Hong Kong’s Legislative Council yesterday unanimously approved the pending security law since its re-incorporation into China. This law establishes life imprisonment for sedition and high treason. Crimes specifically regulated by the new legislation, along with those of sabotage, espionage, theft of State secrets and foreign interference.
“We must legislate for the security of our country and Hong Kong. What has to come, will come. It doesn’t matter to us”, said the head of the legislative body, Andrew Leung. The so-called article 23 has been approved after just two weeks of debate and will enter into force this week.
Because of all this, for its detractors it is a gag law that degrades the freedoms of the ex-colony (liberties which, by the way, have never included the right to vote). For its defenders, on the other hand, it is the guarantee that there will not be another revolt like the one that paralyzed the city for months in 2019, with the looting of this same legislative chamber included.
In those days, more than one predicted a “Tiananmen-style” solution, with a military repression of the youth protest that would spread its expansive wave to Taiwan. Which would discredit, for several generations, any promise of reunification under the siren song of “one country, two systems”. Although nothing has been left to chance, this solution actually arrived yesterday, five years later. The turtle, as is known, is a symbol of wisdom in Chinese civilization.
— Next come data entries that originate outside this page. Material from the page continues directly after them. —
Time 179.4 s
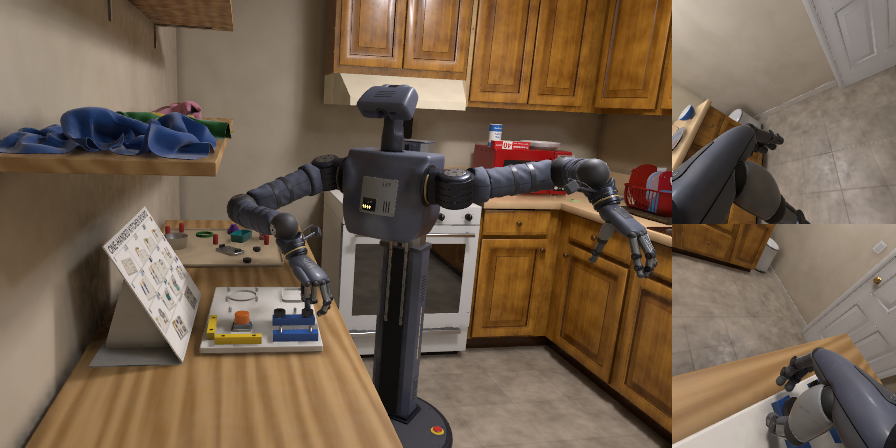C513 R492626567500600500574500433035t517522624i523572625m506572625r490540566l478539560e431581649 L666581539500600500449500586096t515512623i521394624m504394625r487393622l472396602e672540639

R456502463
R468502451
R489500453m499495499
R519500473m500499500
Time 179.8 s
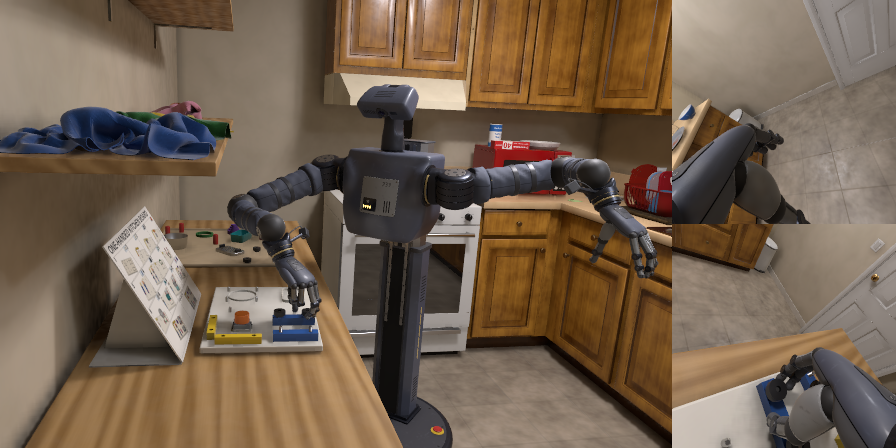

This turtle has been set in motion once the Taiwan elections have passed, if nothing else, there were incentives to torpedo it. Then, everything happened at high speed, with the world hanging on Palestine and Ukraine. For thirty days the Hong Kong authorities exposed the draft law to the public for the introduction of suggestions. Quite slyly, as will be seen.
To justify the classification of new crimes, the project refers to articles practically copied from the legislation of the United Kingdom, Canada, the United States and Australia. The Chinese authorities could have given as an example the legal strangulation by India of the oenages that received foreign funds. But they have chosen to refer to the countries they consider to be the driving forces behind the destabilization of those months.
As proof of this they allude to the fact that, as soon as the covid lockdowns wreaked havoc and thousands of expatriates returned to their country of origin – or adoption – never to return, the protests did not go away revive again The revolts at the time were triggered by the project that allowed “extradition” to the continent for certain crimes, also related to foreign interference.
For Hong Kongers interested in a democracy they have never been able to taste, the legislation is a warning and a slap in the face, despite the many references to established democracies they admire. Many of them, in fact, are already in Taiwan, Singapore, the United States or the United Kingdom. But for a significant enough number of Hongkongers, it is a relief.